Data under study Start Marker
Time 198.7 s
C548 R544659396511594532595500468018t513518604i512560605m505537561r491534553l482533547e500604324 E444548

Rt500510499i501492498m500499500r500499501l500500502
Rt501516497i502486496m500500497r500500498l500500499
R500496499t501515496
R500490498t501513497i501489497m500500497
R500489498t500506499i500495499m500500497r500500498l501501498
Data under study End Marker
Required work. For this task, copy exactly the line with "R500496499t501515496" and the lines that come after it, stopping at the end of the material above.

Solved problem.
R500496499t501515496
R500490498t501513497i501489497m500500497
R500489498t500506499i500495499m500500497r500500498l501501498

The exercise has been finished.